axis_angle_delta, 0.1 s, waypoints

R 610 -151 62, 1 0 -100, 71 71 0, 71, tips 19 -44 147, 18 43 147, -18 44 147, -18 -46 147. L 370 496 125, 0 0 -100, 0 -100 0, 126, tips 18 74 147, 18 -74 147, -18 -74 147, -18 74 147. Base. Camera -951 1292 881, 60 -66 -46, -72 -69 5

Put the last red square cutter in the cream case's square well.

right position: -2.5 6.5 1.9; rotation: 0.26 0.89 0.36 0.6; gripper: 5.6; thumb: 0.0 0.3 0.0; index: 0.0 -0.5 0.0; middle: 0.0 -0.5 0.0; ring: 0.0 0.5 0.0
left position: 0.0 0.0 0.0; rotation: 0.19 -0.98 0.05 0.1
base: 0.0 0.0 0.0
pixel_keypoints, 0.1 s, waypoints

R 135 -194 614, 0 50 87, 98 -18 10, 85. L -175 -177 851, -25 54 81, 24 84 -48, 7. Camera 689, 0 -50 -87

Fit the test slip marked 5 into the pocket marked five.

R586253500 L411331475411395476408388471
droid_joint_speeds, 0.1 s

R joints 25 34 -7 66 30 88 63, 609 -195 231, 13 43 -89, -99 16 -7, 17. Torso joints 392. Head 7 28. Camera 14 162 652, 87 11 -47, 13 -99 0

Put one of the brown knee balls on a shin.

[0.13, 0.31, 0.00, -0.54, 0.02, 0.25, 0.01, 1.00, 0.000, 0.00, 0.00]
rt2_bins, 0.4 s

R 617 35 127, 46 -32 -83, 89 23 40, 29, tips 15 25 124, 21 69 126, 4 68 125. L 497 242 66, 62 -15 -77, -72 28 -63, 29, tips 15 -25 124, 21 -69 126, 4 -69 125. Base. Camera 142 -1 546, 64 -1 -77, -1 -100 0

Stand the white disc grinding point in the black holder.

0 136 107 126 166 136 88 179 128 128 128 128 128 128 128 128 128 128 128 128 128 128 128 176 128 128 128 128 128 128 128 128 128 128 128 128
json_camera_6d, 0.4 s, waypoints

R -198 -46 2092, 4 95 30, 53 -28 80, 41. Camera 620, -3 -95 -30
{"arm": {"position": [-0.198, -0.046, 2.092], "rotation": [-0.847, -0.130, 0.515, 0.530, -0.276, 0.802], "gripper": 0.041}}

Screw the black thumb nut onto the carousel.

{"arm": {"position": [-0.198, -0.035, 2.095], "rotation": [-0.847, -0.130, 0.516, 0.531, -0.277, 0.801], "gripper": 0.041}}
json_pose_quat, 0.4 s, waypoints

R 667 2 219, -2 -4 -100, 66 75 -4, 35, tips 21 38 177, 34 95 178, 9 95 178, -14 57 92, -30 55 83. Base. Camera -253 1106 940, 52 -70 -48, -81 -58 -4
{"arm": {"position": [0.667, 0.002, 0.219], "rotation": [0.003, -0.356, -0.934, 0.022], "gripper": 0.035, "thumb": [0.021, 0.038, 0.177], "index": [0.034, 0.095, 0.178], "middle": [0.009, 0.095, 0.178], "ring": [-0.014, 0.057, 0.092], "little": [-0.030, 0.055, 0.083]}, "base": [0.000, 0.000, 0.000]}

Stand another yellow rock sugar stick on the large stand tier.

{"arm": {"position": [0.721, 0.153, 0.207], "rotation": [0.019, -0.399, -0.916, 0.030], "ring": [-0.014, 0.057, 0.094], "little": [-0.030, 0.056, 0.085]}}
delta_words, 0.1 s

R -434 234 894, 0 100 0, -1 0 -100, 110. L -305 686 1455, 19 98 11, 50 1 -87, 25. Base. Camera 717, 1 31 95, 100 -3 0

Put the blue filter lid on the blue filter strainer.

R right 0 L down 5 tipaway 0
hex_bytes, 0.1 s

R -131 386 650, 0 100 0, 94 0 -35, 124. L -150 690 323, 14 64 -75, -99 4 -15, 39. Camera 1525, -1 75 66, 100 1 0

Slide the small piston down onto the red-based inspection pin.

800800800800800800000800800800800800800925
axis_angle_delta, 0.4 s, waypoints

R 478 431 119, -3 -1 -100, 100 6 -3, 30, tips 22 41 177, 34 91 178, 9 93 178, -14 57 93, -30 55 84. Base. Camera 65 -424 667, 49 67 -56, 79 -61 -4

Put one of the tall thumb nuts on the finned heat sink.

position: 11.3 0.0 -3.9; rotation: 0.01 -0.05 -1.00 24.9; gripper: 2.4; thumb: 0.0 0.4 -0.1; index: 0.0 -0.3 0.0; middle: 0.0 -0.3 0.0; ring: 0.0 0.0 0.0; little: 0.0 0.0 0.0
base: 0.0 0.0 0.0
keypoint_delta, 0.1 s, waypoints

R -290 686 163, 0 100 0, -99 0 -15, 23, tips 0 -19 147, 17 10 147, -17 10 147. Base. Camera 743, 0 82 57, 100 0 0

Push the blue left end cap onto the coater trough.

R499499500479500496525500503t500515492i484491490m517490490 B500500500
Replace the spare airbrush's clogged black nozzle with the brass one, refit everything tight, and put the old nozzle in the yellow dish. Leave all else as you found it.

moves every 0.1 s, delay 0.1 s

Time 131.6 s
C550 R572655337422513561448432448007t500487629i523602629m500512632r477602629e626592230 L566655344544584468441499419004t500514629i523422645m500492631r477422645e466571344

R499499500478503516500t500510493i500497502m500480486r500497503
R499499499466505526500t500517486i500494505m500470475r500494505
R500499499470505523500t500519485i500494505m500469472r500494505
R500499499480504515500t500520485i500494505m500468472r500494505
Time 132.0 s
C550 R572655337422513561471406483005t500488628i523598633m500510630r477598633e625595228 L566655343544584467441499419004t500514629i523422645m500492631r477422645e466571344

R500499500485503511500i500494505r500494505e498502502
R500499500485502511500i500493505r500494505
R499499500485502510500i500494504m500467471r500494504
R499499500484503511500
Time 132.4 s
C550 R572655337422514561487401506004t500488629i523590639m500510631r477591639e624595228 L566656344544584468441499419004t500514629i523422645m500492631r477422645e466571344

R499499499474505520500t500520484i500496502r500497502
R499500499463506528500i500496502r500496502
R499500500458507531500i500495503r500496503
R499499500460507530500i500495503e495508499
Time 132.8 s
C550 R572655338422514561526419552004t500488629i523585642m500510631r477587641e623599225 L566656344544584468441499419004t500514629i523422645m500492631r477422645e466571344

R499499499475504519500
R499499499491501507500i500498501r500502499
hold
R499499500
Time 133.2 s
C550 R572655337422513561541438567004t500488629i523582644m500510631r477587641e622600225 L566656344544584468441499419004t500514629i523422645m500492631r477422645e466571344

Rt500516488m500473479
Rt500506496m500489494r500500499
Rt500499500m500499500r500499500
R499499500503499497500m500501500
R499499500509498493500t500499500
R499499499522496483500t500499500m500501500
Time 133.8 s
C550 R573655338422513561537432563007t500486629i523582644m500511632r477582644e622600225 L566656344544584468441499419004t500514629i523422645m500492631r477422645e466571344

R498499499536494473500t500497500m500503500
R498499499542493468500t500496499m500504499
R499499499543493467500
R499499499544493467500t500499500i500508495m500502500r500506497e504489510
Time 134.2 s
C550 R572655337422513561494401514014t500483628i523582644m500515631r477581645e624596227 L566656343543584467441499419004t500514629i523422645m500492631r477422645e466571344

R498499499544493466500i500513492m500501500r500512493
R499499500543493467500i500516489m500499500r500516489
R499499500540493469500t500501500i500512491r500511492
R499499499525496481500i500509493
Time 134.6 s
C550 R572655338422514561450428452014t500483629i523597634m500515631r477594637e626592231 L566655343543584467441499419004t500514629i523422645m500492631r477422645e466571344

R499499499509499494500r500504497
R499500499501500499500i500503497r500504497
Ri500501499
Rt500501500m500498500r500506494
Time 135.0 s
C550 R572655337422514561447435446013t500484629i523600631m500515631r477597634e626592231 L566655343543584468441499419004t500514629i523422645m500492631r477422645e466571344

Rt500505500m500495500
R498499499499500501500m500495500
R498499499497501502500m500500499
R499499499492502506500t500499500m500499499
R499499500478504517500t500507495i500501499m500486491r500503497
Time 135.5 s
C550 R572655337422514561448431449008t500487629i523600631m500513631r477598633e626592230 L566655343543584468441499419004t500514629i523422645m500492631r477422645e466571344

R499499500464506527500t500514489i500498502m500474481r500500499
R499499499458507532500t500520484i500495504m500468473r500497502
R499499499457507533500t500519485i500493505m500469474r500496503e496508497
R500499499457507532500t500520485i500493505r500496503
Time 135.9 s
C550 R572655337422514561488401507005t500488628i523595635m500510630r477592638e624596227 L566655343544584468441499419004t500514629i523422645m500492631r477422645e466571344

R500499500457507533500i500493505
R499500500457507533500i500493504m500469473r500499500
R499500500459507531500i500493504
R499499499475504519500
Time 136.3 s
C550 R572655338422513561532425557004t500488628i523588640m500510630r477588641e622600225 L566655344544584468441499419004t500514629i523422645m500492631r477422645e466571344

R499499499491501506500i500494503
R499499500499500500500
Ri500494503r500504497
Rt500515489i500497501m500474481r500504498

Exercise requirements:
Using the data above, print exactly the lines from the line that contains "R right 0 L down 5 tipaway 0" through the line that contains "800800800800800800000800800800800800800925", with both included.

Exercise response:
R right 0 L down 5 tipaway 0
hex_bytes, 0.1 s

R -131 386 650, 0 100 0, 94 0 -35, 124. L -150 690 323, 14 64 -75, -99 4 -15, 39. Camera 1525, -1 75 66, 100 1 0

Slide the small piston down onto the red-based inspection pin.

800800800800800800000800800800800800800925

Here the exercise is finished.